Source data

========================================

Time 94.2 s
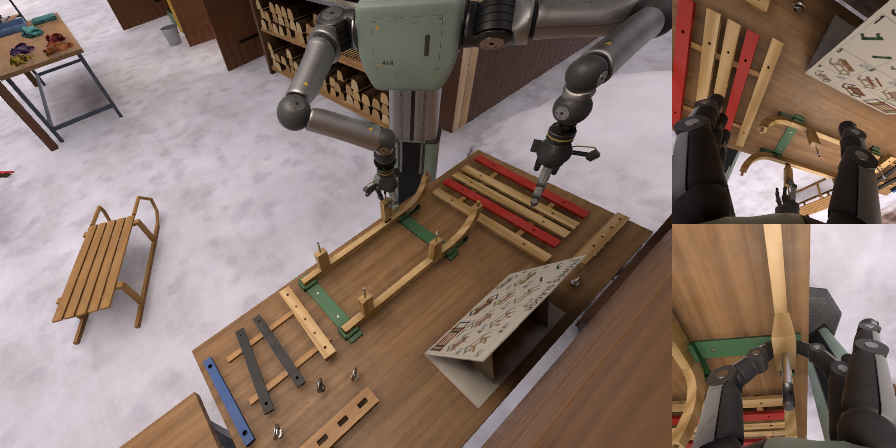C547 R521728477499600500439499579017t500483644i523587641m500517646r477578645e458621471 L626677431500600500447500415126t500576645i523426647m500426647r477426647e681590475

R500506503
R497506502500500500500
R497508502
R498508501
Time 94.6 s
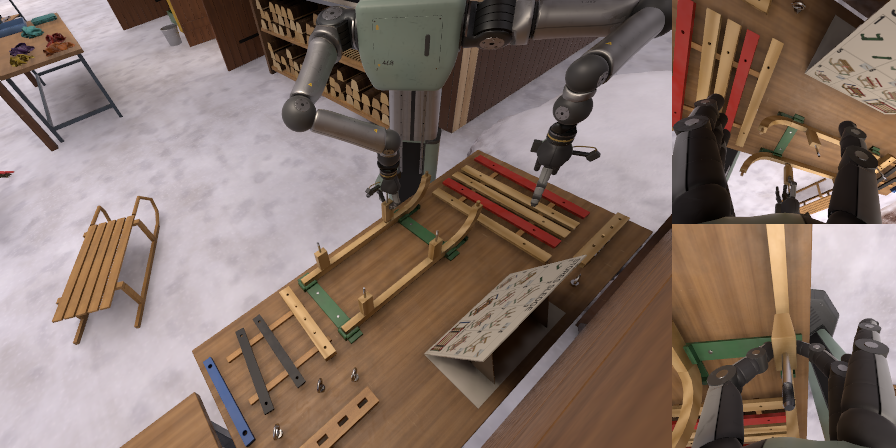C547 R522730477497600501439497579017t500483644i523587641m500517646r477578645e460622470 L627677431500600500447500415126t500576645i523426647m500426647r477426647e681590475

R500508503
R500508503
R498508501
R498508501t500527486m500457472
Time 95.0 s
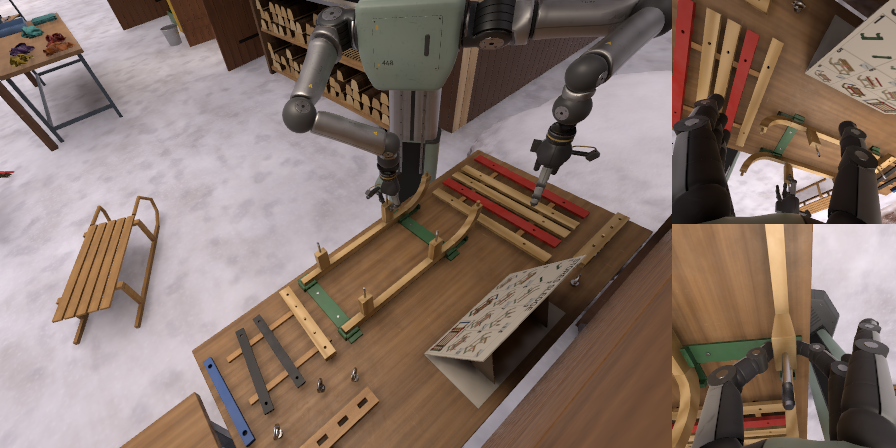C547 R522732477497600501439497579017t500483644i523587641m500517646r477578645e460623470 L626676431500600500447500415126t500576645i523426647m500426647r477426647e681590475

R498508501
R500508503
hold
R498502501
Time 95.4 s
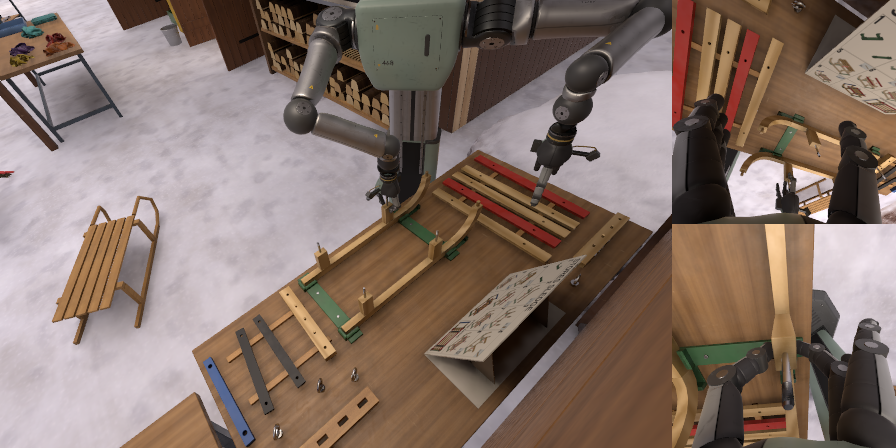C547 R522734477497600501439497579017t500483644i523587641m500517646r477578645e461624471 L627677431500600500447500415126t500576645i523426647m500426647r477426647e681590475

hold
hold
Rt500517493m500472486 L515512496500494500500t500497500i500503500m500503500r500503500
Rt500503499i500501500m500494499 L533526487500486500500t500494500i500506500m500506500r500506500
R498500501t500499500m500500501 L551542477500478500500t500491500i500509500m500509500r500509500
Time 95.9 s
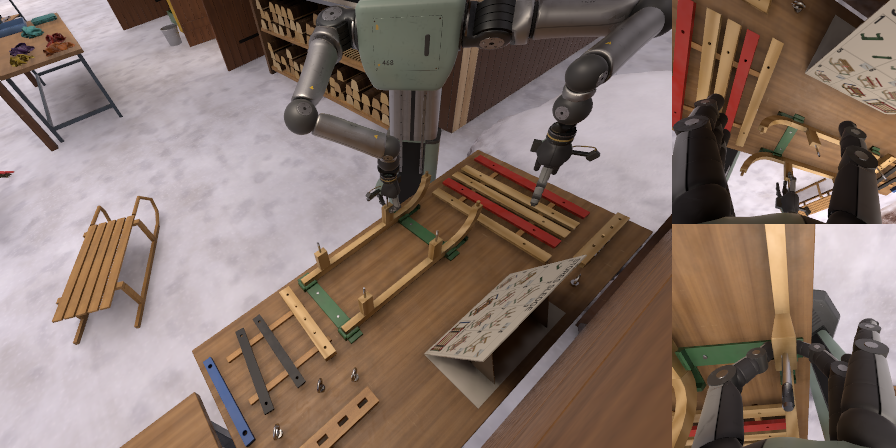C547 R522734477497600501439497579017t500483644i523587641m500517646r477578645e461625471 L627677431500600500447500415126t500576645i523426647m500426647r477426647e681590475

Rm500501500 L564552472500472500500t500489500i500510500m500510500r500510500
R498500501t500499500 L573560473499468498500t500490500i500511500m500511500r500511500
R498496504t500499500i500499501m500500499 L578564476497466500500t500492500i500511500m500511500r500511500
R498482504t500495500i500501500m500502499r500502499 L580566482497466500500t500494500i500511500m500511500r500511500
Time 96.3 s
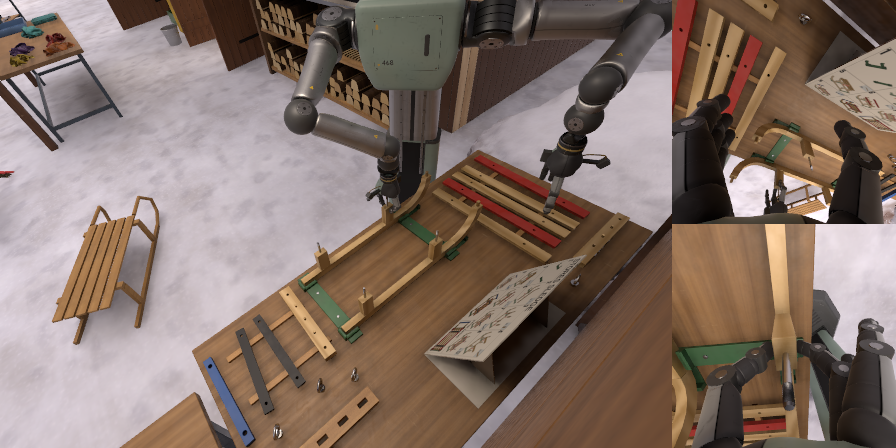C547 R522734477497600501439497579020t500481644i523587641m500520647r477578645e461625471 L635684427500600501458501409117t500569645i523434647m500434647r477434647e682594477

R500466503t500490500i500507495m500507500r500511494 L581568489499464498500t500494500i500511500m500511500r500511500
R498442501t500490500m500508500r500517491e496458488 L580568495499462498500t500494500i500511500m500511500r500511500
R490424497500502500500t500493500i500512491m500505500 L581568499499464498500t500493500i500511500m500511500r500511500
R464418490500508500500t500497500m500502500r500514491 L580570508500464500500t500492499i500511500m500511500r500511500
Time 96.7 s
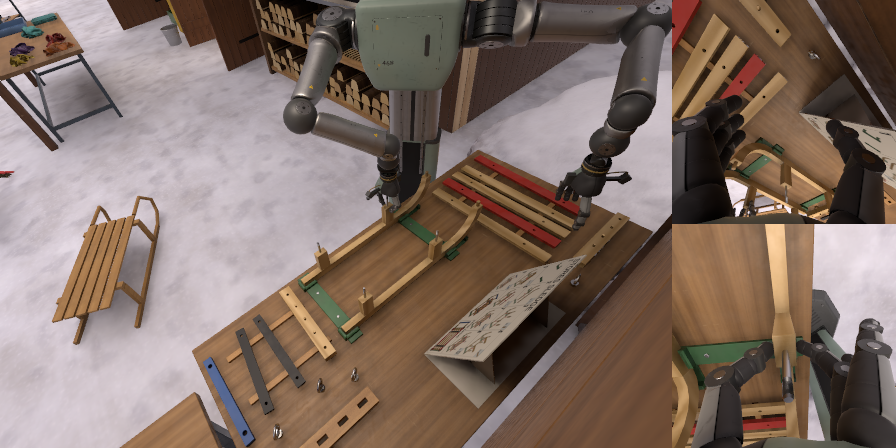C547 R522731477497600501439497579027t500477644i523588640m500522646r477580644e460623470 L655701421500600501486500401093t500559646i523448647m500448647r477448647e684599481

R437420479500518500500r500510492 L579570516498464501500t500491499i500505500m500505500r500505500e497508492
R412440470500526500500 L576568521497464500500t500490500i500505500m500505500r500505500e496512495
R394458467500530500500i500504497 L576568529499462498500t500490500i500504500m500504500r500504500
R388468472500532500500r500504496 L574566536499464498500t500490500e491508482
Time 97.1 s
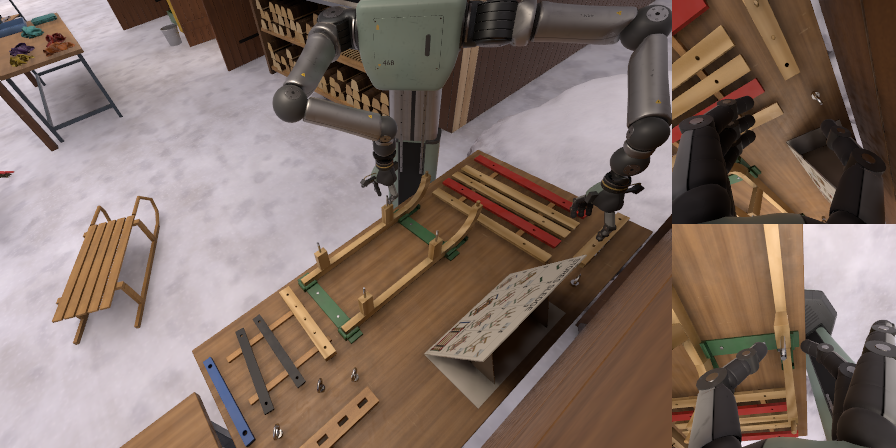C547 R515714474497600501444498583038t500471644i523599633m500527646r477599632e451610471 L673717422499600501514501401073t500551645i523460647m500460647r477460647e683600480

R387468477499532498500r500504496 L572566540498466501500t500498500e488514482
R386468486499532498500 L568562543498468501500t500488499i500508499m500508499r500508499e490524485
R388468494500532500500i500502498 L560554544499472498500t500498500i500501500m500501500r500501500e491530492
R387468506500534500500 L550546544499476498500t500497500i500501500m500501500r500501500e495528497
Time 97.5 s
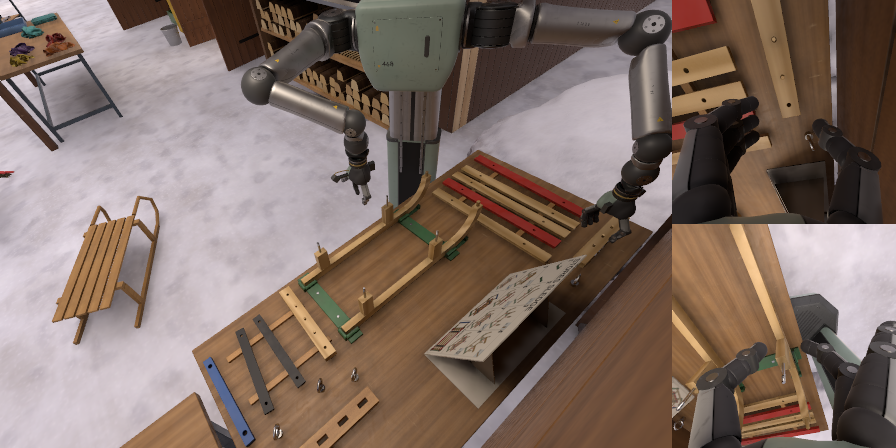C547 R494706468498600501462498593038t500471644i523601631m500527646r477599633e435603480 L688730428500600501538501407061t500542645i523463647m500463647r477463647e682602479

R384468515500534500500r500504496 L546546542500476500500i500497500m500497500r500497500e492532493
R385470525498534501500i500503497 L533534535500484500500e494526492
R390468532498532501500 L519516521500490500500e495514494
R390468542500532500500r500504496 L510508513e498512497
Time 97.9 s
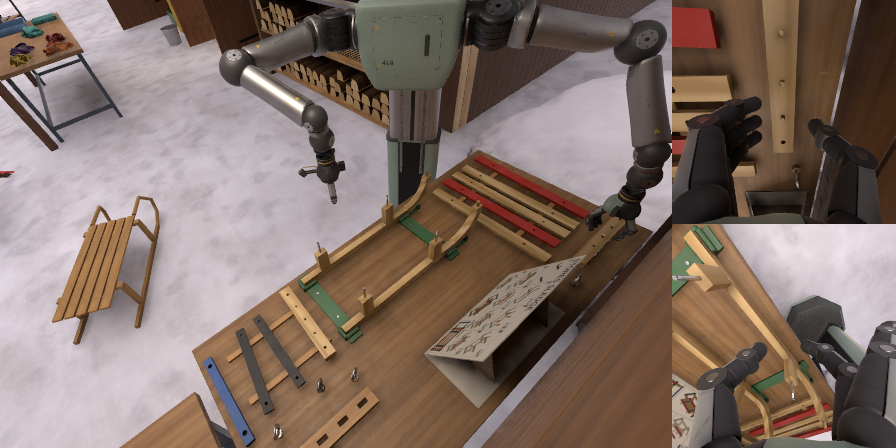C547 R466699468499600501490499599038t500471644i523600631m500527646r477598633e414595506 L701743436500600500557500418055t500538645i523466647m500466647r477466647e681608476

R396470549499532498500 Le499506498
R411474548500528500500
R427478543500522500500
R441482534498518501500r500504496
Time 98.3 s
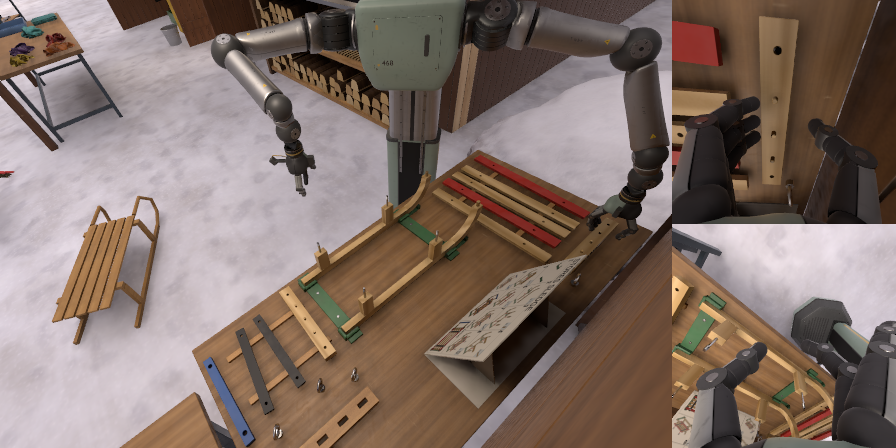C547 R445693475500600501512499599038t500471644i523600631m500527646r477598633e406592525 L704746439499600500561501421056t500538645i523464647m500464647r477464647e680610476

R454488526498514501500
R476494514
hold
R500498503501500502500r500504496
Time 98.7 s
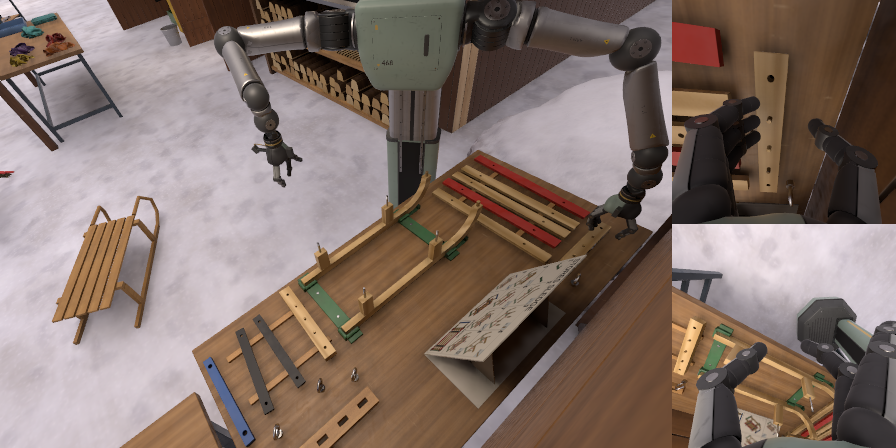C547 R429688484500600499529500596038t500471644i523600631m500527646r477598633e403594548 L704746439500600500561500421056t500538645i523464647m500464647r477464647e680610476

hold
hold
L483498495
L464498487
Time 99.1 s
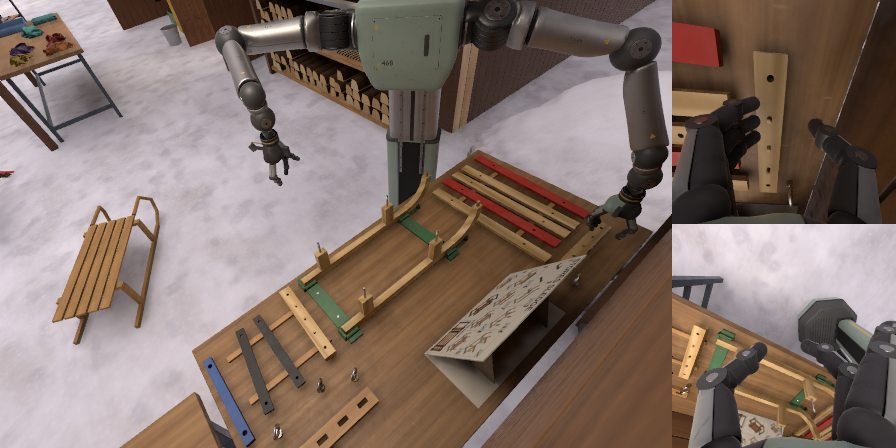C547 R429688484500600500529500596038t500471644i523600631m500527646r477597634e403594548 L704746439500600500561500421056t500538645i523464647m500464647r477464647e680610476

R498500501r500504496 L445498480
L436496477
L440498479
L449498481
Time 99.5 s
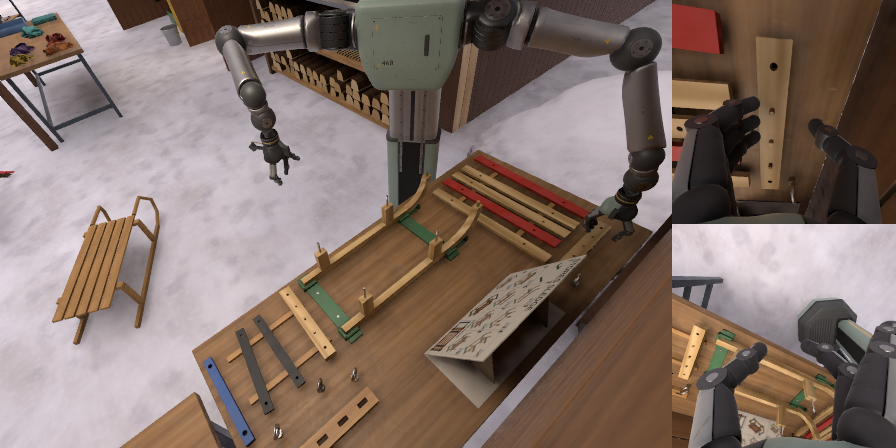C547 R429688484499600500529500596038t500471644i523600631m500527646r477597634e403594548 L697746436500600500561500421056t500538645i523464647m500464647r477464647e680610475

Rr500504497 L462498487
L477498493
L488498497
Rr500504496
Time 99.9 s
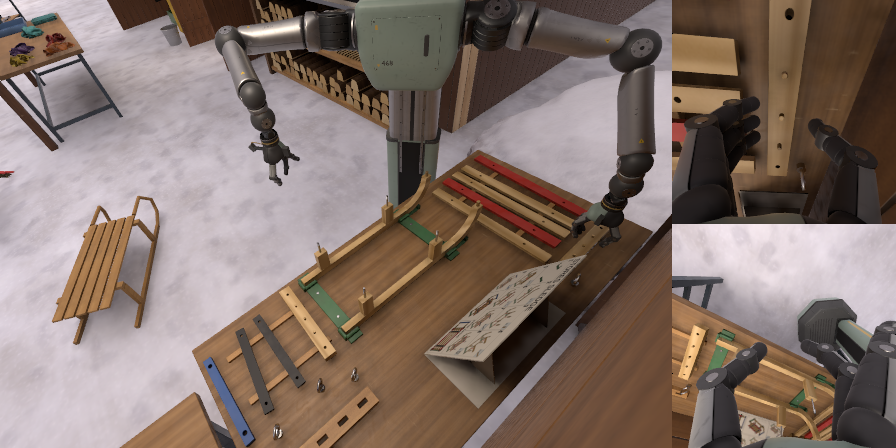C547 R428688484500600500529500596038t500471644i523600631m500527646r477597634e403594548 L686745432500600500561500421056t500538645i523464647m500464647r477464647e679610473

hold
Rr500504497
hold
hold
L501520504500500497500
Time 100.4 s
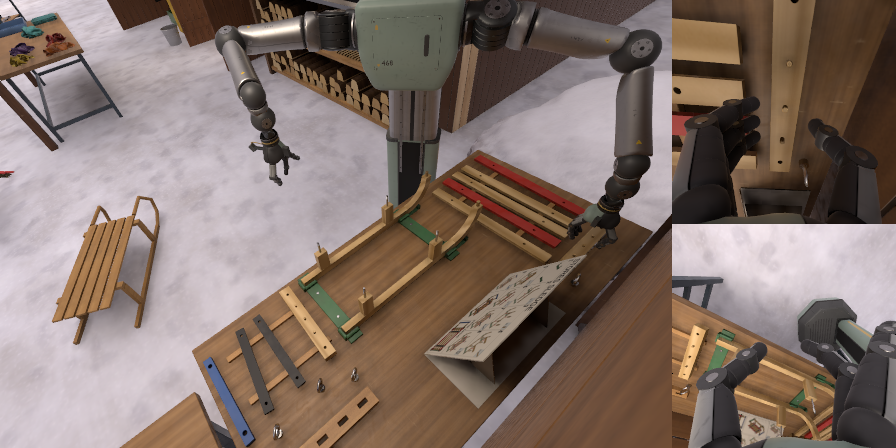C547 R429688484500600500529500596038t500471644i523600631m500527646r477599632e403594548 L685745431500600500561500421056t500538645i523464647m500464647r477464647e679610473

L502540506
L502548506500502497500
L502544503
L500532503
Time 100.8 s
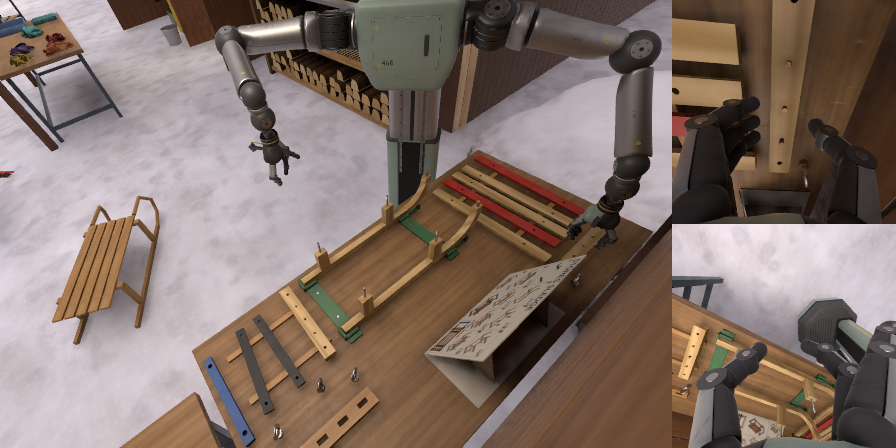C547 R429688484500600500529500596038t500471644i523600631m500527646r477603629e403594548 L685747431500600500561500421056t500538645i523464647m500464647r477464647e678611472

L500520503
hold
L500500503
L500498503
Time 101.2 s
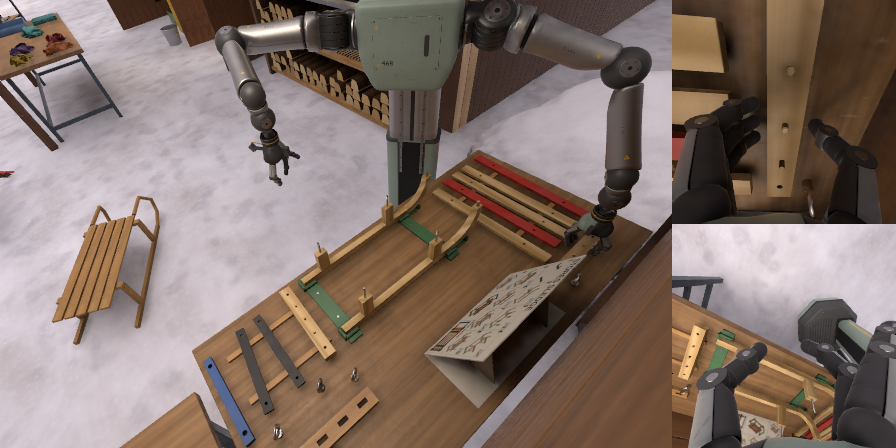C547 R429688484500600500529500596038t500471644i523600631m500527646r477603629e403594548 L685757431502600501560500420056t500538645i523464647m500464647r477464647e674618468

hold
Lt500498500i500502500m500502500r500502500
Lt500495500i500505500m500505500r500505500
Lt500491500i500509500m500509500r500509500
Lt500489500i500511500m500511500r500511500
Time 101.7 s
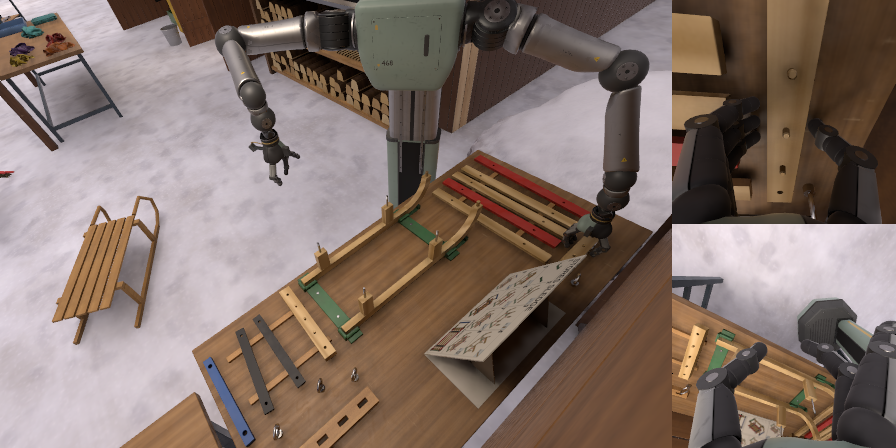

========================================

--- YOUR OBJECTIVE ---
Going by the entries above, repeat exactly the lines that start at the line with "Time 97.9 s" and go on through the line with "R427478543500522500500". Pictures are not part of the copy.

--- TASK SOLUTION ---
Time 97.9 s
C547 R466699468499600501490499599038t500471644i523600631m500527646r477598633e414595506 L701743436500600500557500418055t500538645i523466647m500466647r477466647e681608476

R396470549499532498500 Le499506498
R411474548500528500500
R427478543500522500500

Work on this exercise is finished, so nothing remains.